When it comes to querying data in SQL Server, there are several operators that can be used to filter and retrieve the desired results. In this article, we will explore the concepts of NOT EXISTS and NOT IN operators and discuss their differences and performance implications.
First, it is important to note that NOT EXISTS and NOT IN are not equivalent in all cases, especially when NULL values are involved. Unlike EXISTS and IN, these operators will return different results when the subquery returns even one NULL value.
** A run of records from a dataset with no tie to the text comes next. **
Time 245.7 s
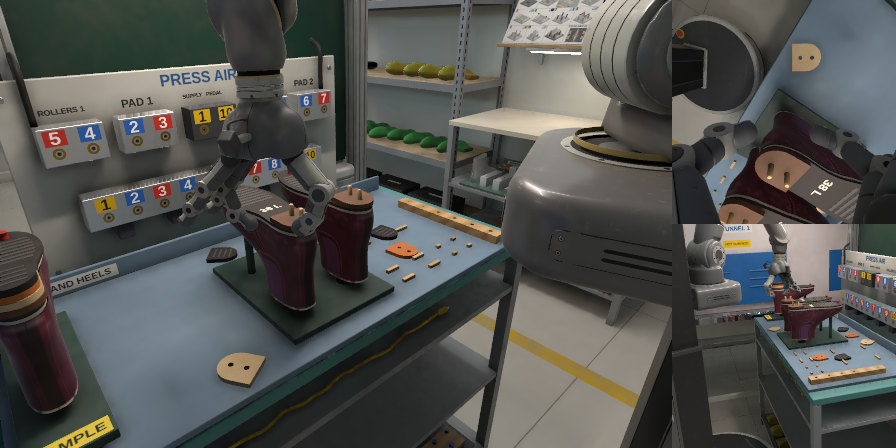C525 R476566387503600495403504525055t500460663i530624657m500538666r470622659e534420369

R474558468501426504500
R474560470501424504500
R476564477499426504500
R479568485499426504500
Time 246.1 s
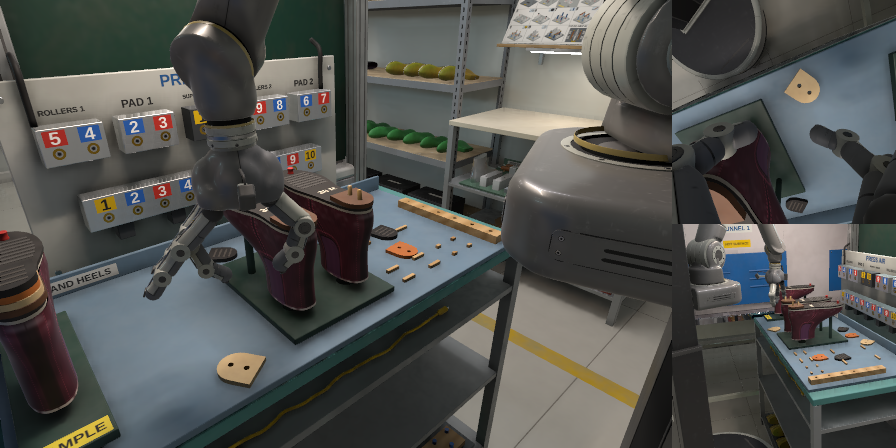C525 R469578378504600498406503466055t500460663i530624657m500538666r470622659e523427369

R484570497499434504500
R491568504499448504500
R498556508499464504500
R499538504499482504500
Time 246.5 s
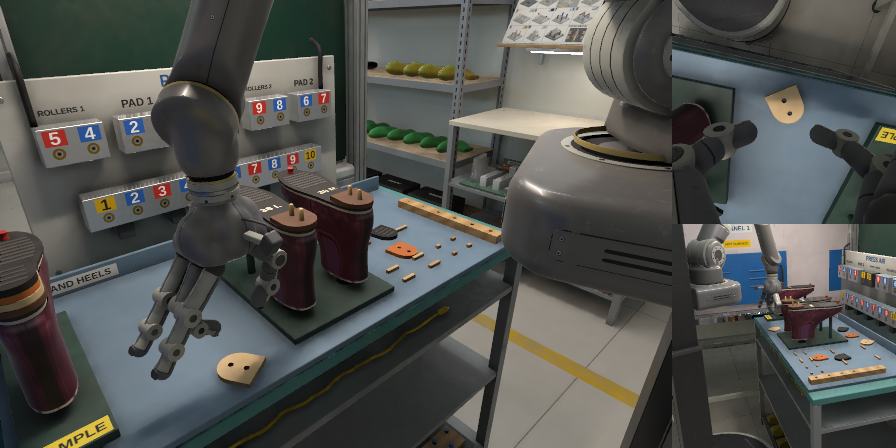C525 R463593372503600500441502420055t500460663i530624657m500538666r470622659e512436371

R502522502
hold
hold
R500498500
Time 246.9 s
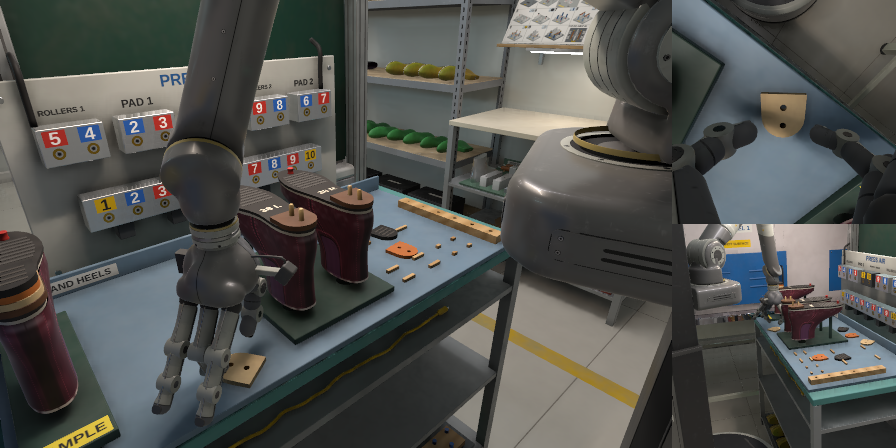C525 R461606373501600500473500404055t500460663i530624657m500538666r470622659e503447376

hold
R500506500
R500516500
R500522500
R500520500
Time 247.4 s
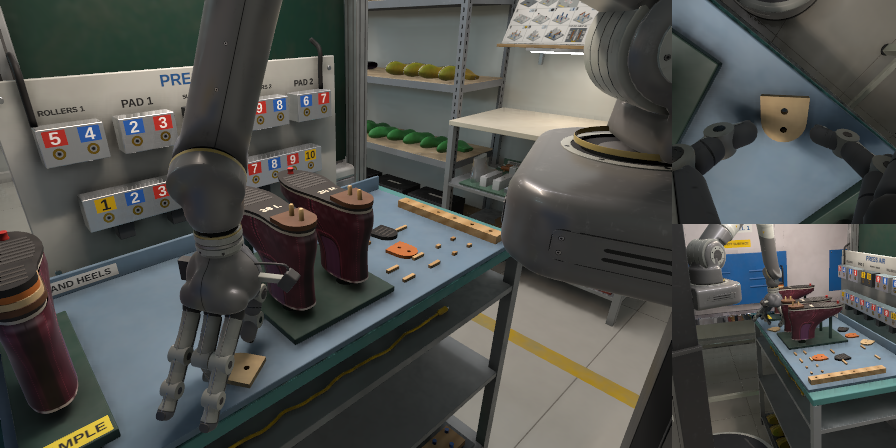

Let’s take a closer look at the NOT IN operator. When using NOT IN, the comparison is done by checking each individual value against the subquery results. If any row in the subquery returns NULL, the entire NOT IN operator will evaluate to either FALSE or NULL, resulting in no records being returned.
On the other hand, the EXISTS operator solely checks for the presence or absence of a row in the subquery. It cannot return NULL and can only return true or false. Therefore, when the column in the subquery that’s used for comparison with the outer table can have nulls, it is important to carefully consider whether to use NOT EXISTS or NOT IN.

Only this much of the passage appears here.